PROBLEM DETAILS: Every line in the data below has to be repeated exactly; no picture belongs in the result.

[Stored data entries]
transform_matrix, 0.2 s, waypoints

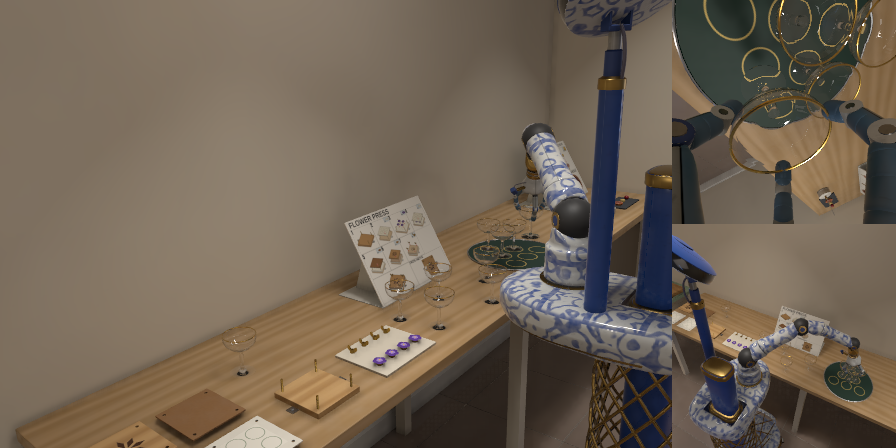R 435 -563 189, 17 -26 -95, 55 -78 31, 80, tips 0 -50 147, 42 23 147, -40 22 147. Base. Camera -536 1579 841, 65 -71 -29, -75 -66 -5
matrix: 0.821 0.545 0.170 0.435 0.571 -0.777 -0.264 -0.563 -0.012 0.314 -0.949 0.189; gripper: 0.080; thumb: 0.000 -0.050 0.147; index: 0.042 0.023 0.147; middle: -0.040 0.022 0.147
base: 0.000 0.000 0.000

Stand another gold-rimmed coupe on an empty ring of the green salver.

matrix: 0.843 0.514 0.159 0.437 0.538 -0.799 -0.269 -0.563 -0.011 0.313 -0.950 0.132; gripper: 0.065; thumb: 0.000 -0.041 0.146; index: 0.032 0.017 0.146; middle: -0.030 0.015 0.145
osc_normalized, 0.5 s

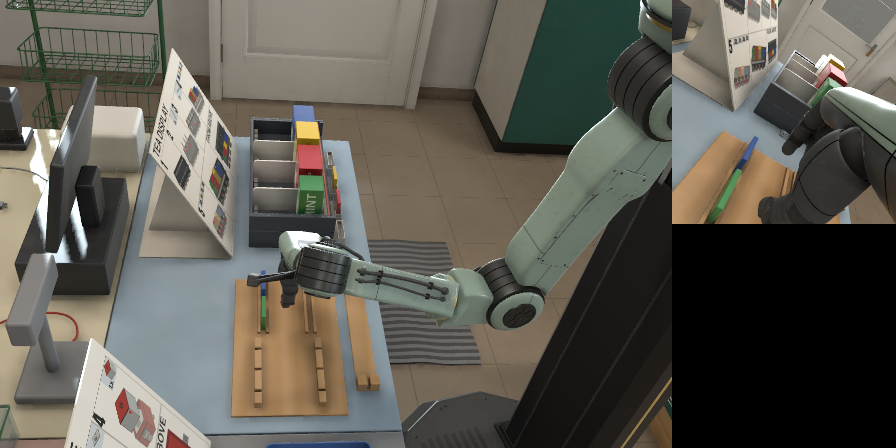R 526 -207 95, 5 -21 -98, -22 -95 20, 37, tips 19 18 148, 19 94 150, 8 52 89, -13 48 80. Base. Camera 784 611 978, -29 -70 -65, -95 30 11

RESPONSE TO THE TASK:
transform_matrix, 0.2 s, waypoints

R 435 -563 189, 17 -26 -95, 55 -78 31, 80, tips 0 -50 147, 42 23 147, -40 22 147. Base. Camera -536 1579 841, 65 -71 -29, -75 -66 -5
matrix: 0.821 0.545 0.170 0.435 0.571 -0.777 -0.264 -0.563 -0.012 0.314 -0.949 0.189; gripper: 0.080; thumb: 0.000 -0.050 0.147; index: 0.042 0.023 0.147; middle: -0.040 0.022 0.147
base: 0.000 0.000 0.000

Stand another gold-rimmed coupe on an empty ring of the green salver.

matrix: 0.843 0.514 0.159 0.437 0.538 -0.799 -0.269 -0.563 -0.011 0.313 -0.950 0.132; gripper: 0.065; thumb: 0.000 -0.041 0.146; index: 0.032 0.017 0.146; middle: -0.030 0.015 0.145
osc_normalized, 0.5 s

R 526 -207 95, 5 -21 -98, -22 -95 20, 37, tips 19 18 148, 19 94 150, 8 52 89, -13 48 80. Base. Camera 784 611 978, -29 -70 -65, -95 30 11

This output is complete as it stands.